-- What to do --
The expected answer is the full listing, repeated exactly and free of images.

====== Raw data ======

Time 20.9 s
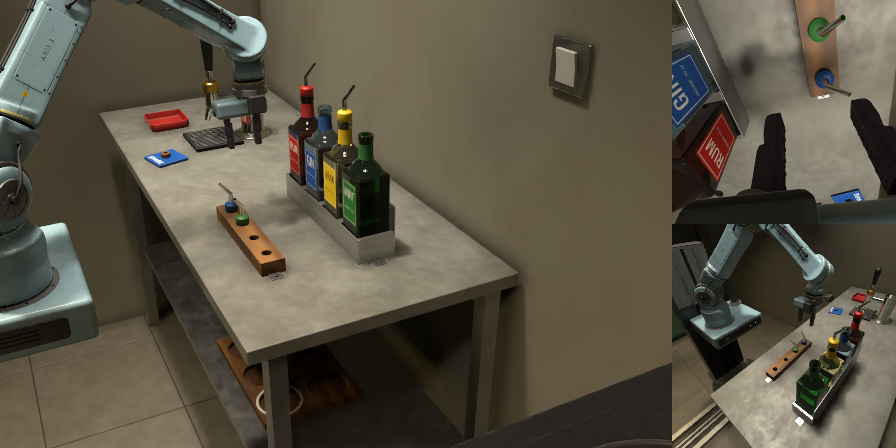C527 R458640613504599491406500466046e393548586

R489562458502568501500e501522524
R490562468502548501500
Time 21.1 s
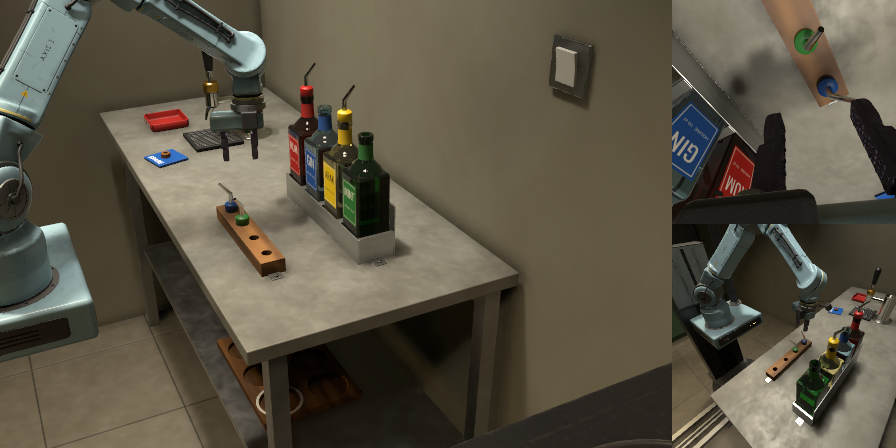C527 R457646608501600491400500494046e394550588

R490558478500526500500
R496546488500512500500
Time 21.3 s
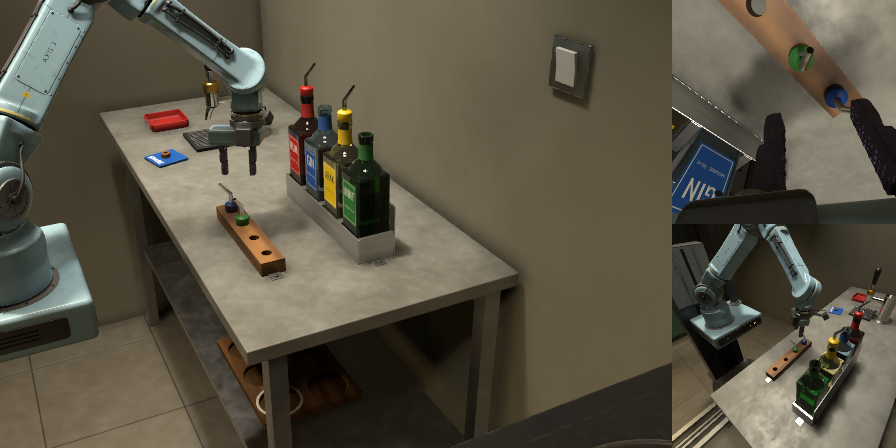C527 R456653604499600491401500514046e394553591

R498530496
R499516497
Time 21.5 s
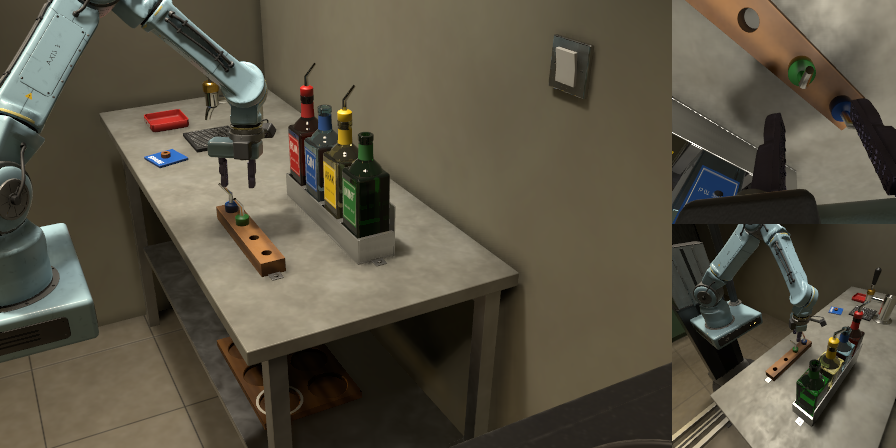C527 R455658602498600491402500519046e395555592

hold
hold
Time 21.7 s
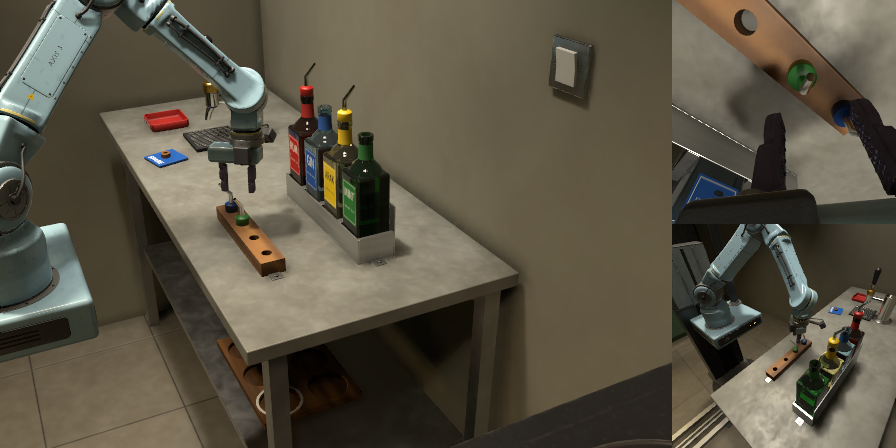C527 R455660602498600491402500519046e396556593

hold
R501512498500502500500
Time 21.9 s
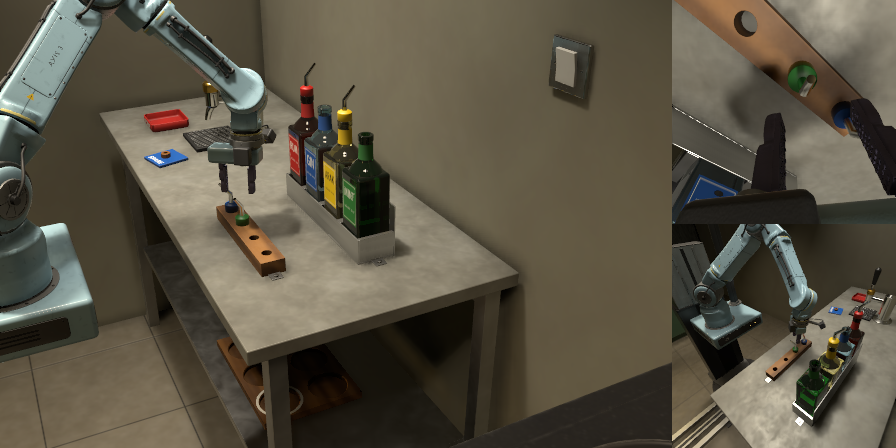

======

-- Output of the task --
Time 20.9 s
C527 R458640613504599491406500466046e393548586

R489562458502568501500e501522524
R490562468502548501500
Time 21.1 s
C527 R457646608501600491400500494046e394550588

R490558478500526500500
R496546488500512500500
Time 21.3 s
C527 R456653604499600491401500514046e394553591

R498530496
R499516497
Time 21.5 s
C527 R455658602498600491402500519046e395555592

hold
hold
Time 21.7 s
C527 R455660602498600491402500519046e396556593

hold
R501512498500502500500
Time 21.9 s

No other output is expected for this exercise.